Бой длился несколько минут… или часов? Мы не знали. Наш заряжающий, сильный как бык детина из поволжских немцев, рухнул на колени. Стоя ближе всех к затвору, он наглотался пороховых газов и потерял сознание. А наш танк получал все новые и новые попадания. Потеря заряжающего мешала нам вести бой. Наводчик устроился за башенным пулеметом, а радист к этому времени уже в четвертый раз менял ствол пулемета. Теперь все «шерманы» пристрелялись по нам, и нужно было попытаться сбить им прицел, иначе они могли нащупать слабое место. «Назад — марш! Стоп!» Мы получили новое попадание, и «тигр» дернулся назад. Это был другой калибр… Противотанковая пушка! Через люки в боевое отделение затягивало дым. Снаряд прилетел слева. Нужно было действовать. Очередной снаряд ударил между смотровыми щелями механика-водителя и радиста и снес курсовой пулемет. Механик-водитель занял место потерявшего сознание заряжающего, но теперь некому стало вести танк! Левая гусеница была сорвана, и наш «тигр» потерял ход. Мы обнаружили пушку по вспышке выстрела у кустарника на левом фланге. Башня была развернута на левый борт, и Альберт получил быстрые и четкие указания. Мы зарядили фугасный снаряд. Потом — команда: «Огонь!» На этого противника мы потратили три снаряда. Потом раздался взрыв, и летящие обломки металла показали, что с этой удачно расположенной пушкой покончено.

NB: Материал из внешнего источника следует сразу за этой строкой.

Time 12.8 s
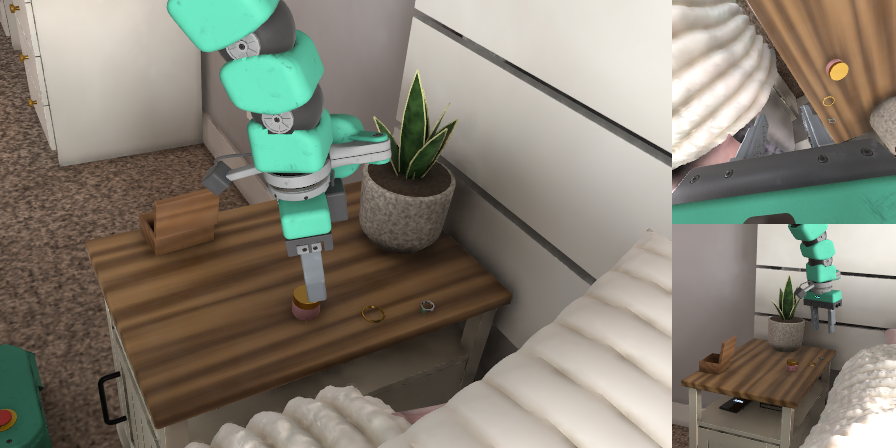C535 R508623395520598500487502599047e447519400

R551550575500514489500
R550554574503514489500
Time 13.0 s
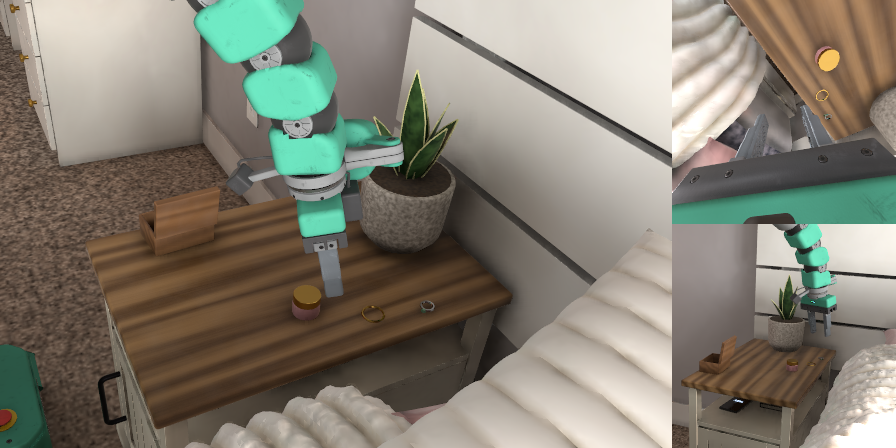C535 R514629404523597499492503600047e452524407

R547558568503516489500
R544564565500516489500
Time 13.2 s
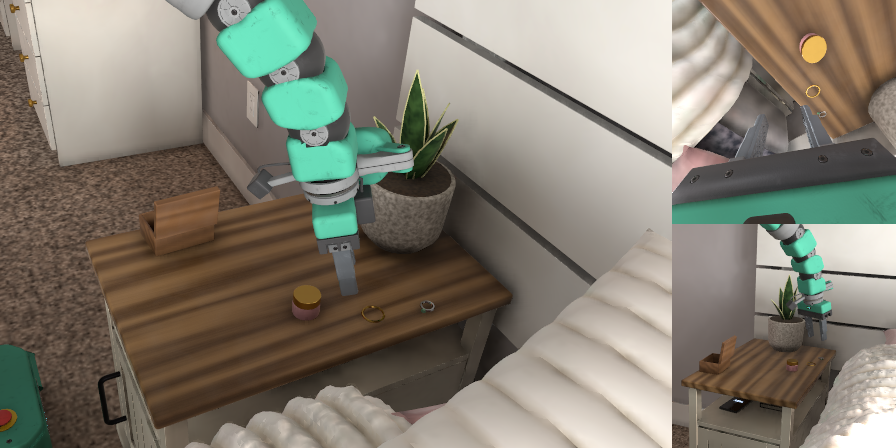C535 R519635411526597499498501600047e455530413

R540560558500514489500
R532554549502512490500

Танковое сражение продолжалось. Мы не чувствовали ни голода, ни жажды. Бой требовал от нас предельной сосредоточенности. Потные, с покрасневшими глазами, мы жадно хватали ртом воздух, насыщенный пороховым дымом. После каждого выстрела из затвора орудия вырывалось облако сизого дыма. Вентиляция не справлялась с нагрузкой. Пауль, закатив глаза, лежал на полу башни под ногами у Германа. Против нас еще оставались несколько «шерманов». Задача была и впрямь непростая! Пока мы разбирались с противотанковой пушкой, «шерманы» опять пристрелялись по нам. Когда мы занялись «шерманами», противотанковая артиллерия стала задавать нам жару. Сражаться сразу с двумя противниками было исключительно тяжело. Тем временем немыми свидетелями нашего боя оставались двенадцать горящих танков.